All the way up to and through Minnesota on the I-90, the speed limit hovers somewhere around 60, sometimes 70 miles an hour. But the minute you cross that Minnesota/South Dakota border – boom goes the dynamite! 80 miles per hour speed limit, which makes 90 perfectly reasonable. Do a quick calculation: 800 miles from Rochester, MN to Buffalo, WY, traveling at 65 miles an hour? Assuming you have a car that never runs out of gas and a bladder that never gets full, that’s a twelve and a half hour drive. But then you get to South Dakota, You’ve got about 650 miles to go, 10 hours if you keep going 65. It would take you more than 5 hours to get from Sioux Falls to Rapid City, and you’d still be in South Dakota. But, hey, you start driving 80 miles an hour, you’re in Buffalo in 7 hours, only 6 if you’re going 90. People make fun of New Hampshirites for being slow drivers, but man, when you’re in South Dakota, apparently it doesn’t matter if you’re going 90 or 50 – you’re still not getting across the state anytime soon.

But it still begs the question: why would anyone want to drive 55 miles an hour across South Dakota? You would, very literally, never get anywhere. You would live and die on the same damn road. You would never see a mountain in your life. You would die alone and unhappy, surrounded only by cows and corn. And worst of all: you’ll slow down traffic. The number of people who were driving below 60 miles an hour today was staggering.

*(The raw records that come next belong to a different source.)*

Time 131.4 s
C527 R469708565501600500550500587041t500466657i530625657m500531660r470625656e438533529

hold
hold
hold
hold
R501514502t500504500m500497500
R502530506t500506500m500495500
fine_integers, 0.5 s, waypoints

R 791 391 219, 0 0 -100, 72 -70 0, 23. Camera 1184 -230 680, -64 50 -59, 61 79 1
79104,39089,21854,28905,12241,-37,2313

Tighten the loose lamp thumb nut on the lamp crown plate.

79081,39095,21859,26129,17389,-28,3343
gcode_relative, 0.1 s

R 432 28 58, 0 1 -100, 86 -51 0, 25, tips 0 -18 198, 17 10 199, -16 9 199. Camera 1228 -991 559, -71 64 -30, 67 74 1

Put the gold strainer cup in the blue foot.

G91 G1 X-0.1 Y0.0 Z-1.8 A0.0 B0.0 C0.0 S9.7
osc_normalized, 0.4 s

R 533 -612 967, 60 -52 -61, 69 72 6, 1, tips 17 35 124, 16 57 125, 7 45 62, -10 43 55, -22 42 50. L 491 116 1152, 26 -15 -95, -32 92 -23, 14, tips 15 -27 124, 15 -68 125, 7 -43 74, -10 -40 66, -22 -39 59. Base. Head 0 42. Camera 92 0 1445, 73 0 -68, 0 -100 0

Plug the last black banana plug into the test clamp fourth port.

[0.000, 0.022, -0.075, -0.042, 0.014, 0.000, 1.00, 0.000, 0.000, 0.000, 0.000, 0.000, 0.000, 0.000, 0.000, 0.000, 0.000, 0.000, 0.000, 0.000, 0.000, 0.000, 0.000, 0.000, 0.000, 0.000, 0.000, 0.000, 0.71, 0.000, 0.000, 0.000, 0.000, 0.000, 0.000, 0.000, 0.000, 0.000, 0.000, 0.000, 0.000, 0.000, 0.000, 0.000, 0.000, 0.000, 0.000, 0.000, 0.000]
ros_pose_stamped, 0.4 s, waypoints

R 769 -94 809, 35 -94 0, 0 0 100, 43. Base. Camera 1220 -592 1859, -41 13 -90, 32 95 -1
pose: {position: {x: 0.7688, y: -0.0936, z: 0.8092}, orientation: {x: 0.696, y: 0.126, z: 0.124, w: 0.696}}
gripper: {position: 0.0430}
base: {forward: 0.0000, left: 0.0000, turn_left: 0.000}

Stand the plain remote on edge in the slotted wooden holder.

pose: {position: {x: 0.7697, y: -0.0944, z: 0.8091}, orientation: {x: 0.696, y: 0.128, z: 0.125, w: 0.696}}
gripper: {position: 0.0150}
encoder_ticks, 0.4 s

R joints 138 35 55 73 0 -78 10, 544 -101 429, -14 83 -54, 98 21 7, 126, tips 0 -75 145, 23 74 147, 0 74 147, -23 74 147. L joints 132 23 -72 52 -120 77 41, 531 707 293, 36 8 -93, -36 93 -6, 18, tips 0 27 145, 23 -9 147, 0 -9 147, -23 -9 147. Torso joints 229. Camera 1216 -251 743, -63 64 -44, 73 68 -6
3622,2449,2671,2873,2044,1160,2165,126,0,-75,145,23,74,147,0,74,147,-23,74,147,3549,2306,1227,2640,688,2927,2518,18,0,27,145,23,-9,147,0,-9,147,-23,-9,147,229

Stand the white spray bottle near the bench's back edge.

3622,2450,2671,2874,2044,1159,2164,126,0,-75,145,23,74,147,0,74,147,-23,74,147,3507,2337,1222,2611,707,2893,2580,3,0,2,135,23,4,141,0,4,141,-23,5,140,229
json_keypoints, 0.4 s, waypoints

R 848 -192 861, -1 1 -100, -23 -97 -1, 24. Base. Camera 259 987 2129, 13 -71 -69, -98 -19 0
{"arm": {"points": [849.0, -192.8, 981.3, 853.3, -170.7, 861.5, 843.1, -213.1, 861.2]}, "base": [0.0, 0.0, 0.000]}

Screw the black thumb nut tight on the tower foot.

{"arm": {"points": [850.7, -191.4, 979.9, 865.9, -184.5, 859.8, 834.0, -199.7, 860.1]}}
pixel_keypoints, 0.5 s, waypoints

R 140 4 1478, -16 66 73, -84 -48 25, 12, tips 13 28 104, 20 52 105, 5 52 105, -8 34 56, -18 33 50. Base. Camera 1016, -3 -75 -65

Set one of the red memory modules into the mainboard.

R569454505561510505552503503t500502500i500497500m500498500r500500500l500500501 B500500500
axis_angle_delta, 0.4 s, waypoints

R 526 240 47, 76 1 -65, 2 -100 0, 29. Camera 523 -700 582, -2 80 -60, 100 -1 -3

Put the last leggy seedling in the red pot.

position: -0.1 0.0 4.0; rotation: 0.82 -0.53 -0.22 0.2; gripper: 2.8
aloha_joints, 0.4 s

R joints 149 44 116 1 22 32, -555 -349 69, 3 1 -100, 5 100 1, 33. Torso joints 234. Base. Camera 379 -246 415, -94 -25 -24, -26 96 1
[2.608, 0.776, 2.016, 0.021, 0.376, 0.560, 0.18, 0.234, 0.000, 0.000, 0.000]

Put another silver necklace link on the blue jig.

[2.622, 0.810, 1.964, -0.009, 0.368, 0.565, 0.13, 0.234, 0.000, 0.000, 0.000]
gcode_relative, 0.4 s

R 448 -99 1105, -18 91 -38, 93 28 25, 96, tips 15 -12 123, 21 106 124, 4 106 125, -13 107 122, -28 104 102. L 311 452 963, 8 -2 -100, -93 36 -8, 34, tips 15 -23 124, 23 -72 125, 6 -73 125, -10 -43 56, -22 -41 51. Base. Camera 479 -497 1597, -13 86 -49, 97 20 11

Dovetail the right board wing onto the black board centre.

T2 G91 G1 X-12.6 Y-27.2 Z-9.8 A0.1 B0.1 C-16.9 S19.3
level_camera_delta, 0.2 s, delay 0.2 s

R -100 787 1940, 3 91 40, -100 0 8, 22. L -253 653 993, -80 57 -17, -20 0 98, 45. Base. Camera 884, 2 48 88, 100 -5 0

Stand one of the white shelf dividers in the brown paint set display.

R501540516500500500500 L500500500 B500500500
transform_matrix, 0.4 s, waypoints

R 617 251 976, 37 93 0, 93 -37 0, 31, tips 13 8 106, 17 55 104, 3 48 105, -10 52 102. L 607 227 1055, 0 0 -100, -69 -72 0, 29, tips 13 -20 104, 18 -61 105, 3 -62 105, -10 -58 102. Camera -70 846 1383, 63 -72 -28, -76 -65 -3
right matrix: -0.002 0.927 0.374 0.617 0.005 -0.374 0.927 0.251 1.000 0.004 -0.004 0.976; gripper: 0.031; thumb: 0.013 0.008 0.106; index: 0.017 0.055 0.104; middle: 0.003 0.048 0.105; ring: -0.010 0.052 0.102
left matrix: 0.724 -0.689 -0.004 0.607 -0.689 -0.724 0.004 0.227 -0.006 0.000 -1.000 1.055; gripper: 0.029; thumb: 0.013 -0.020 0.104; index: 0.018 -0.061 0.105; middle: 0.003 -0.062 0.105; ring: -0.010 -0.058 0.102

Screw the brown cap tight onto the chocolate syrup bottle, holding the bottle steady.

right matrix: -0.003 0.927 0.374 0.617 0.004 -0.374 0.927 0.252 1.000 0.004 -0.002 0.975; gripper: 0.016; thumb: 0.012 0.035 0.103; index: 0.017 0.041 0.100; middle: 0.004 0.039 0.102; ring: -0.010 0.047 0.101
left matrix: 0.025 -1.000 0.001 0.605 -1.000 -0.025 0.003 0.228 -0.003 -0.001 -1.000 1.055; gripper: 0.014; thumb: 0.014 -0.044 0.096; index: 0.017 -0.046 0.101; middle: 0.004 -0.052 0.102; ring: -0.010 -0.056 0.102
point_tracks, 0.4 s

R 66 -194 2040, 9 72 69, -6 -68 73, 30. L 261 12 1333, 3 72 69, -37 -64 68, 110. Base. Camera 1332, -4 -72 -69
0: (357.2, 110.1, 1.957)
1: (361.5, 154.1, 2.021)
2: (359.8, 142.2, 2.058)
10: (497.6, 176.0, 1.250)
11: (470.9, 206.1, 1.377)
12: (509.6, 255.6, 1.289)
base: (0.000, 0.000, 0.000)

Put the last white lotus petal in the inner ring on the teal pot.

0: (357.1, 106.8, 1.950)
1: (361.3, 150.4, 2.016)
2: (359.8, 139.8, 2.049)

But then, sure enough, Wyoming comes along, even after a detour to Mount Rushmore (read: tourist trap). And Wyoming isn’t particularly better than South Dakota, same speed limits, same general landscape, but once you get a little farther west, you get a taste of what’s to come later on: a glimpse of snow-capped mountains, a sight for sore eyes for a New Englander who just drove across SD. But these mountains are enormous, a fact disguised only by their distance. Even better: they’re just the babies, on the eastern edge of the greater Rocky Mountain range to which they belong. They dip down behind the now-rolling landscape, peeking out now and again to remind you they’re still there.

The enormous stratocumulus clouds break open over just a few of the peaks, letting the sun filter through thinner clouds above, giving the entire vista a heavenly glow. The mountains beckon, the promise of an endpoint tomorrow far, far better than I’d imagined.

Travel update: Missoula tomorrow. Got a call yesterday that I was approved and could have my pick of a couple apartments – viewing them Monday, signing a lease Tuesday.